CNJ COMMENT - We need a united front against the scattergun Coalition

Published: 24 February, 2011

DIVIDE and rule. Foreign powers often conquer by exploiting religious differences in the subjugated nations.

In a way, the present Coalition may be following the same tactic, uninten­tionally of course.

Not by exploiting religious differences among their opponents but by unloosing so many initiatives that the enemy does not know what is hitting them next.

While Labour in its first two years after the 1997 victory sat back and carried on the same policies as the Tories, the present Coalition – though there wasn’t the faintest hint in either of the Tory or the Lib Dem manifestos – is simply bombarding the nation with one policy upheaval after another. Free schools, the complete uprooting of the NHS, the most sweeping cuts in public expenditure seen since the 1950s – the list is endless. Now, this week David Cameron in a Daily Telegraph article announced an almost total rollback of the state – a kind of Americanisation of local government.

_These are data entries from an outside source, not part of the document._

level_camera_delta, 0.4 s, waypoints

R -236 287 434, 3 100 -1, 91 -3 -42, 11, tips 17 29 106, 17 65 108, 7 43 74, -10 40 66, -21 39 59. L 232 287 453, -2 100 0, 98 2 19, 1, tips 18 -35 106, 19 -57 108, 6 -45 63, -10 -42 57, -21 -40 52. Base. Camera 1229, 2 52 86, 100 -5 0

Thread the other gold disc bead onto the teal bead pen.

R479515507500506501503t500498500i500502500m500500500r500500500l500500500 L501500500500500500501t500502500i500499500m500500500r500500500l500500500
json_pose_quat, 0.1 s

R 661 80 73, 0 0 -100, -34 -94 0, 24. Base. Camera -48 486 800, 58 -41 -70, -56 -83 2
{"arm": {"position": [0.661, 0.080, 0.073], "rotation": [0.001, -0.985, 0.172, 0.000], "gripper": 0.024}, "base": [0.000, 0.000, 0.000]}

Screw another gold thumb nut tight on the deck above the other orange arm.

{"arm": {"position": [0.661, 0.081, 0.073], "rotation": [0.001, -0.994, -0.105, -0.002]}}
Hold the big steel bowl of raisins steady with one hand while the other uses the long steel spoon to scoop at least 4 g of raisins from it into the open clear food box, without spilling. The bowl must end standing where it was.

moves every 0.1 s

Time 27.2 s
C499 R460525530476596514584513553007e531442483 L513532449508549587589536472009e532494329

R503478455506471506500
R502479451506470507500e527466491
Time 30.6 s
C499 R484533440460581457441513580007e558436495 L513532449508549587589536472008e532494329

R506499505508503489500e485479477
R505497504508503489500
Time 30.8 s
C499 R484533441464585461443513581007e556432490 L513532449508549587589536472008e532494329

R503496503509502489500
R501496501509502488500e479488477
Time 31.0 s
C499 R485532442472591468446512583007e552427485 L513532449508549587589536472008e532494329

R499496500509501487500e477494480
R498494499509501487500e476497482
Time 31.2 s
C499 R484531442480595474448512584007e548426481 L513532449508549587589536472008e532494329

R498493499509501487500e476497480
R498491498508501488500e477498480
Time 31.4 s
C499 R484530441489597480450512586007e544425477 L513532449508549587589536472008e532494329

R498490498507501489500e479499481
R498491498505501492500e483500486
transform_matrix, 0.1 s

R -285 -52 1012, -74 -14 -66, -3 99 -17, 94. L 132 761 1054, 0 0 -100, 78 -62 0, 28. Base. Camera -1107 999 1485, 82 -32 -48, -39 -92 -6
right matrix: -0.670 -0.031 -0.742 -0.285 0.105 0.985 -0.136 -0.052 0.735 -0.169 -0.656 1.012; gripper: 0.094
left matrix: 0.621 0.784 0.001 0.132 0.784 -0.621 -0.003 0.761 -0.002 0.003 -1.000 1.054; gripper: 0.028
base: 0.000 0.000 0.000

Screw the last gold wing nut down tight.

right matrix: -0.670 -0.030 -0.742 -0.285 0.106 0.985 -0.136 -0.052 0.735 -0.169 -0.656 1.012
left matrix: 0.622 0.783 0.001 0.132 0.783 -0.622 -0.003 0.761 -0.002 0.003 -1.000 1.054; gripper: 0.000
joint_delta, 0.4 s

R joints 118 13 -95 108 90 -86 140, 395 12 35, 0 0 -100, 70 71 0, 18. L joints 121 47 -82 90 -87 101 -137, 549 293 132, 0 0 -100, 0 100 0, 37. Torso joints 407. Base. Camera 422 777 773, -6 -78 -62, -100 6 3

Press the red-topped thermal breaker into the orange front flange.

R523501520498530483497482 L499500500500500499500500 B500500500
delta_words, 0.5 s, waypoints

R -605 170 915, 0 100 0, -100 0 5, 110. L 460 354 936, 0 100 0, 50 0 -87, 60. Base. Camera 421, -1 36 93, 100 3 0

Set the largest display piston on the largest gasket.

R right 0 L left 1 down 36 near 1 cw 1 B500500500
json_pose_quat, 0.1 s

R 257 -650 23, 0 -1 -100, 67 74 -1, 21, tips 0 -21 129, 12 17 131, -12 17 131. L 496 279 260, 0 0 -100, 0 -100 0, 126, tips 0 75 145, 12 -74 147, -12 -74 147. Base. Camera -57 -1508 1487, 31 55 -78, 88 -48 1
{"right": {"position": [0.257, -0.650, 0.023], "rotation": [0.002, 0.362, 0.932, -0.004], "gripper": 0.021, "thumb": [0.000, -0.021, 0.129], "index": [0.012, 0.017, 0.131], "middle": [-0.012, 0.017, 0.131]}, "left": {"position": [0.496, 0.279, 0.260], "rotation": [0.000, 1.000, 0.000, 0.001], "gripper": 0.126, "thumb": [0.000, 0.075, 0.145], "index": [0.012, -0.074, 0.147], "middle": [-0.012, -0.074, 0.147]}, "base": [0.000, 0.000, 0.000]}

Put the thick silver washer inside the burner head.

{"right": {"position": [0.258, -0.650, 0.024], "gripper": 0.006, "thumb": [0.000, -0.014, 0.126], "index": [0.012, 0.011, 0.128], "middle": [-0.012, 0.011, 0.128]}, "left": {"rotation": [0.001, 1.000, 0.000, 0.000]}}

According to the Cameron doctrine, private companies will be able to run everything we take for granted in Camden – schools, housing, traffic, street cleaning, and all without any supervision of the Town Hall. In fact, the Town Hall would, in effect, almost disappear.

But is private best? To­day’s sky high energy bills do not suggest this. Nor do rocketing rail travel prices. 

Local governance is often inefficient. When it is, the electorate can get rid of their representatives and bring in those who will be more efficient. But who can elect new energy companies, for instance?

Bewildered, the government’s opponents – large swathes of the public, Labour, many Lib Dems, even Tories – do not know what is going to hit them next. The Tory leader of the Local Government Association, Baroness Eaton, has been bashing Cameron this week over increases in pension contributions (see John Gulliver, page 17).

Divided, opponents are clearly easier to rule. But the opponents have more in common than they think.

An alliance is needed across all parties before the Coalition, in its haste to turn society upside down, does irreparable damage to the social fabric.

In Camden, why isn’t it possible for our One Nation Tories – and there are many of them in this unique borough with its liberal traditions – Lib-Dem party members, as well as Labour, both right and left, to come together – before it is too late?